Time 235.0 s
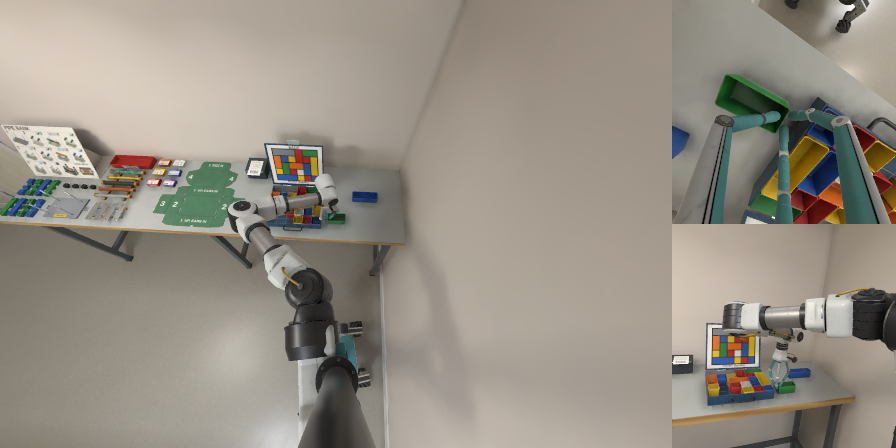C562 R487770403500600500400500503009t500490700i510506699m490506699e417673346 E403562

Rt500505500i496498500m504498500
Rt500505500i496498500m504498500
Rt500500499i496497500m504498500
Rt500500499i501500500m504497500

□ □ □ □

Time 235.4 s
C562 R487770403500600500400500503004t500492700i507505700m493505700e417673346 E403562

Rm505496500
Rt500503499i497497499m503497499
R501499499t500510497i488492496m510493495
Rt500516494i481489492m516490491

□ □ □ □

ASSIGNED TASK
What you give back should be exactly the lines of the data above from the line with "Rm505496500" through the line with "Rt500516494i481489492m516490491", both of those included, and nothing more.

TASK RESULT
Rm505496500
Rt500503499i497497499m503497499
R501499499t500510497i488492496m510493495
Rt500516494i481489492m516490491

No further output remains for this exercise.